Approximate time: 40 minutes
Number of hours: 4
Number of cores: 1
Amount of Memory: 32 Gb
R version: 3.5.0
You should automatically see the previous work. If not, you can load the previous session following these steps:
Go to File
, choose Open Project...
, navigate to your folder and selected the previously saved file with extension of .Rproj
. All previously saved variables and libraries will be loaded.
# load necessary library ggplot2
library(ggplot2)
# add another column in the results table to label the significant genes using threshold of padj<0.05 and absolute value of log2foldchange >=1
res_table <- res %>%
data.frame() %>%
rownames_to_column(var="gene") %>%
as_tibble()
res_table <- res_table %>%
mutate(threshold_OE = padj < 0.05 & abs(log2FoldChange) >= 1)
# you can view the modified table
view(res_table)
# make volcano plot, the significant genes will be labeled in red
ggplot(res_table) +
geom_point(aes(x = log2FoldChange, y = -log10(padj), colour = threshold_OE)) +
scale_color_manual(values=c("black", "red")) + # black v.s. red dots
ggtitle("WT v.s. SNF2") + # this line defines the title of the plot
xlab("log2 fold change") + # this line defines the name of the x-axis
ylab("-log10 adjusted p-value") + # name of y-axis
scale_x_continuous(limits = c(-7.5,7.5)) + # the axis range is set to be from -7.5 to 7.5
theme(legend.position = "none", #c(0.9, 0.9),
plot.title = element_text(size = rel(1.5), hjust = 0.5),
axis.title = element_text(size = rel(1.25)))

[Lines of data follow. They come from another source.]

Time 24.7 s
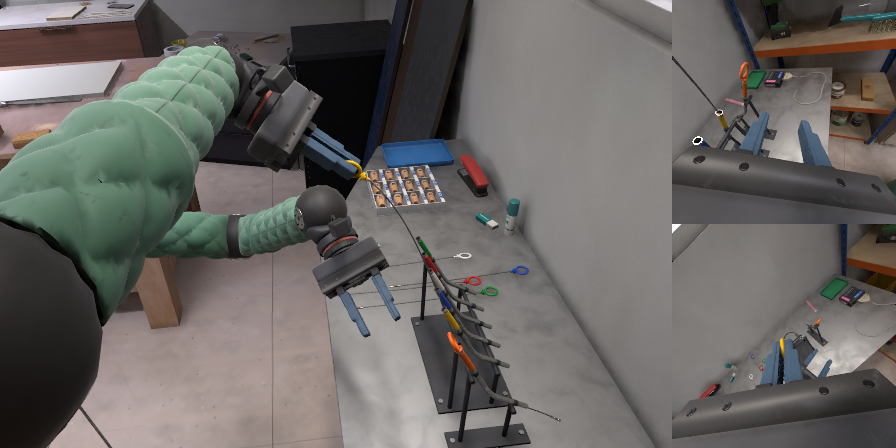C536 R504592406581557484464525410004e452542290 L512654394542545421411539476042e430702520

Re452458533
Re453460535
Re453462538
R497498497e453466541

The commands will generate a volcano plot as shown below
Sort the rows from smallest to largest padj and take the top 50 genes:
significant_results_sorted <- significant_results[order(significant_results$padj), ]
significant_genes_50 <- rownames(significant_results_sorted[1:50, ])
We now have a list of 50 genes with most significant padj value. But we need to find the counts corresponding to these genes. To extract the counts from the rlog transformed object:
rld_counts <- assay(rld)
Select by row name using the list of genes:
rld_counts_sig <- rld_counts[significant_genes_50, ]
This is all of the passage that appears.